Au Cabo Verde, l’Organisation des Nations-Unies pour l’Alimentation et l’Agriculture (FAO) a réuni, du 19 au 22 novembre, différents acteurs de l’Afrique de l’Ouest face à un constat préoccupant : seuls 13% de la population bénéficient d’une protection sociale dans la région. Mme Bintia Stéphane-Tchicaya, fonctionnaire principale, chargée des politiques au bureau sous régional de la FAO pour l’Afrique de l’ouest, par ailleurs Représentante par intérim de la FAO au Liberia, détaille dans cet entretien à APA, les solutions envisagées pour étendre cette couverture cruciale, notamment en période de crise alimentaire.
Dans un contexte de crise alimentaire touchant de nombreux pays, quelles solutions concrètes pourraient ressortir de cette réunion ?
La 16e réunion de l’équipe pluridisciplinaire de la FAO en Afrique de l’Ouest, tenue à Praia, a rassemblé divers acteurs du système agroalimentaire et de la protection sociale, notamment des organisations paysannes, des gouvernements et le secteur privé. Une conclusion majeure est l’urgence d’améliorer la couverture sociale en Afrique de l’Ouest. Aujourd’hui, seulement 13 % de la population bénéficie d’une forme de protection sociale.
Ainsi, l’une des principales recommandations est d’intégrer la protection sociale dans les politiques publiques et de la lier aux programmes de développement rural. Nous avons aussi identifié des actions prioritaires, notamment des mesures concrètes pour réduire les vulnérabilités et promouvoir des systèmes agroalimentaires inclusifs. Cependant, la disparité entre les capacités des pays à assurer une couverture universelle reste un défi majeur.
Pour y remédier, en plus de mobiliser des ressources internes, nous encourageons les pays à intégrer la protection sociale dans les fonds internationaux, tels que le Fonds vert pour le climat et les fonds environnementaux mondiaux. Ces ressources peuvent soutenir les populations rurales vulnérables tout en répondant aux défis climatiques.
Quelles actions concrètes la FAO met-elle en œuvre pour appuyer les pays dans ce domaine ?
La FAO travaille de concert avec les gouvernements pour concevoir des politiques et stratégies de protection sociale. Par exemple, nous collaborons avec la Communauté économique des Etats de l’Afrique de l’ouest (Cédéao) pour élaborer un cadre et un plan opérationnel de protection sociale, qui servent de référence pour les pays en phase de formulation de leurs stratégies nationales.

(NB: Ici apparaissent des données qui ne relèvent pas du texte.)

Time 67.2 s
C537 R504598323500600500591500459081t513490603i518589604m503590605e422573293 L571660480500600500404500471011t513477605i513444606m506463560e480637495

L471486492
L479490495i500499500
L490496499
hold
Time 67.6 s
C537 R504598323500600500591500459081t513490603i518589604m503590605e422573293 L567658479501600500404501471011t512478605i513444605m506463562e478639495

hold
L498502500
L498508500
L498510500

Par ailleurs, notre action s’étend aux communautés de base. Nous les sensibilisons à leurs droits en matière de protection sociale et leur expliquons les services minimaux que l’État doit leur offrir. Ces actions touchent les pêcheurs, les agriculteurs et les communautés forestières.
Nous agissons donc à deux niveaux : auprès des gouvernements pour la formulation de politiques, et auprès des communautés pour leur autonomisation et leur inclusion dans ces systèmes.

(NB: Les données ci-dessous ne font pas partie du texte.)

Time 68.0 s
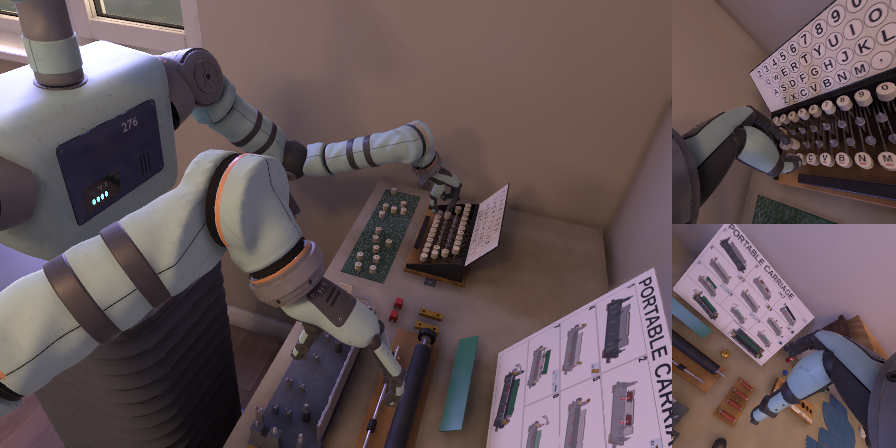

Quelles sont les principales difficultés rencontrées et les stratégies pour les surmonter ?
Les obstacles sont nombreux. D’abord, les effets du changement climatique amplifient les vulnérabilités des populations rurales. Ensuite, le manque de financement limite les capacités des gouvernements à fournir une protection adéquate. Enfin, l’absence de données fiables complique la planification et le suivi des politiques sociales.
Certaines nations disposent de registres pour la protection sociale, mais ils ne couvrent pas toujours le monde rural ou manquent d’interopérabilité avec les registres nationaux. La FAO accompagne les pays pour améliorer cette interopérabilité, éviter les doublons et renforcer la coordination multisectorielle.

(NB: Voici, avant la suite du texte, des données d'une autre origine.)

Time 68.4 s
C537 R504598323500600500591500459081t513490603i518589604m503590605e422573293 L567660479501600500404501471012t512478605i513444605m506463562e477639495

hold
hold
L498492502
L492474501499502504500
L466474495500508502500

Le Cabo Verde est souvent cité comme un exemple en matière de résilience agricole. Quelles leçons peut-on en tirer pour l’Afrique de l’Ouest ?
Le Cabo Verde se distingue par son faible déficit de financement pour atteindre une couverture sociale universelle, estimé à seulement 4 %, contre 94 % en Sierra Leone. Ce pays montre une volonté politique affirmée en investissant dans son capital humain selon une approche cyclique, de la petite enfance au troisième âge.
Son modèle met en avant la nutrition infantile et l’assistance sociale aux personnes âgées sans soutien familial. Cette stratégie illustre qu’avec une gestion optimale et une mobilisation de ressources diversifiées, des avancées significatives sont possibles.
Aussi, le Cabo Verde est une source d’inspiration. Nous espérons que d’autres nations en Afrique de l’Ouest s’en inspireront pour atteindre une couverture sociale d’au moins 90 % et protéger efficacement leurs populations vulnérables.